È una concezione della “dimostrazione” che potrebbe essere oggetto di un interessante dibattito filosofico e scientifico, ma è legittimo aspettarsi che – in nome della verità, o del senso della verità – uno scienziato e un filosofo possano avanzare riserve davanti a questa perentoria teorizzazione del pontefice. La riserva che il dissenziente volesse avanzare, tuttavia, verrebbe immediatamente squalificata dall’assunto secondo cui il messaggio della fede è «forza purificatrice per la ragione stessa, che la aiuta ad essere più se stessa»; altrimenti detto, la teologia ricorda alla filosofia il suo «vero compito»: senza farsi orientare nel cammino dal vero nucleo della fede cristiana, la ragione inevitabilmente inaridisce, e la filosofia corre il pericolo di ridursi a positivismo.
In conclusione, non sembra esserci molto per giustificare l’attribuzione all’autore del titolo di “eminente filosofo”. Al massimo, è il discorso che ci si poteva aspettare da un catechista che abbia studiato qualcosa di filosofia, e che per qualche ragione faccia la sua lezione di dottrina parlando della filosofia in termini generali (“la filosofia”, appunto), citando pochissime fonti e riducendo il dibattito degli ultimi tre secoli su uomo e animale, sulla verità, sull’interpretazione, sul senso, etc. a un “pericolo di positivismo”, da cui potrebbero salvarci soltanto la fede cristiana e il Papa, come “voce della ragione etica dell’umanità”. Non è poi così incomprensibile che alcuni professori abbiano protestato di fronte alla prospettiva di un’ideologica lezione di catechismo ad apertura di un anno accademico, senza ragionevole possibilità di contraddittorio.

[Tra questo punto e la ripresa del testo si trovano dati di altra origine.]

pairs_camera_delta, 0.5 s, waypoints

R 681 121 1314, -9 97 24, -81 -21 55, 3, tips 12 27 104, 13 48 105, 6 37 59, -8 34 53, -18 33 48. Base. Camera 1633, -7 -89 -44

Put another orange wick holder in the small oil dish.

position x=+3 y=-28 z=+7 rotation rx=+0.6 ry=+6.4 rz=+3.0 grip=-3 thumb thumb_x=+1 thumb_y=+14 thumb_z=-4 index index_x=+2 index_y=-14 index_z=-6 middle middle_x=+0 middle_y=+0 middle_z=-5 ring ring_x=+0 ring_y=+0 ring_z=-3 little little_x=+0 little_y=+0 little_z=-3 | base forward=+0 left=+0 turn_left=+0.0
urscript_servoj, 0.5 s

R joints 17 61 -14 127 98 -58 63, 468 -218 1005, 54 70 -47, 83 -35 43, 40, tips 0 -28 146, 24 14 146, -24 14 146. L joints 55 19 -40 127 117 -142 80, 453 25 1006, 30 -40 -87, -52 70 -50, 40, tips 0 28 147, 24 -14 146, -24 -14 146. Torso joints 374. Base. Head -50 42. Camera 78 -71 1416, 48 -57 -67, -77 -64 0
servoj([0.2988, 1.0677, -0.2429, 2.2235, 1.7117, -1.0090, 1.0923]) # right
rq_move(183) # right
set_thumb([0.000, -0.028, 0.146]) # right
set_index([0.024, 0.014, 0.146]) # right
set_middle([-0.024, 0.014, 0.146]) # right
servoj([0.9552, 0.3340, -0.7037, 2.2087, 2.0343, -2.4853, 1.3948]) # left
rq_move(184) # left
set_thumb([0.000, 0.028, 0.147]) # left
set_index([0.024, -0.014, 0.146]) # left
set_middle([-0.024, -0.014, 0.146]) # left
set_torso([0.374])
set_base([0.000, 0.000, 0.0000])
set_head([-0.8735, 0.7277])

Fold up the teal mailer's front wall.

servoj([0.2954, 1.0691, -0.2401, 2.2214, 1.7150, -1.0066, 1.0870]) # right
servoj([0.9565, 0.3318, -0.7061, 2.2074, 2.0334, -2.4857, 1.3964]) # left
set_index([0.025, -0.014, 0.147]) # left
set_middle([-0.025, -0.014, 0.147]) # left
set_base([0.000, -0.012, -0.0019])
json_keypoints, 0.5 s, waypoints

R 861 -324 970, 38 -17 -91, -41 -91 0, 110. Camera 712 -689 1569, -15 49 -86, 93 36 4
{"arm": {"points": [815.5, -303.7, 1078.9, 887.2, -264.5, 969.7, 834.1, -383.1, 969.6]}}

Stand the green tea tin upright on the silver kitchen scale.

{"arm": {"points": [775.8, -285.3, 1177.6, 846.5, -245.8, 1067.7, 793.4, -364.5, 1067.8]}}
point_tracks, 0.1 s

Ben venga, invece, un dibattito davvero aperto, tra il Papa e altri eminenti religiosi, teologi, filosofi, scienziati, storici, antropologi, e così via; in un confronto, però, per una volta tra pari, in cui, tra i partecipanti, non ce ne sia uno che appaia trasfigurato dal potere, quale depositario della ragione divina. E in cui tutti non escludano dall’inizio di poter cambiare idea.
Ma i vincoli epistemologici e di fede vanno oltre le buone intenzioni: sanno attivare tutte le risorse retoriche ed escogitare le peripezie argomentative più stravaganti e parziali, presentandole come naturali e oggettivamente valide.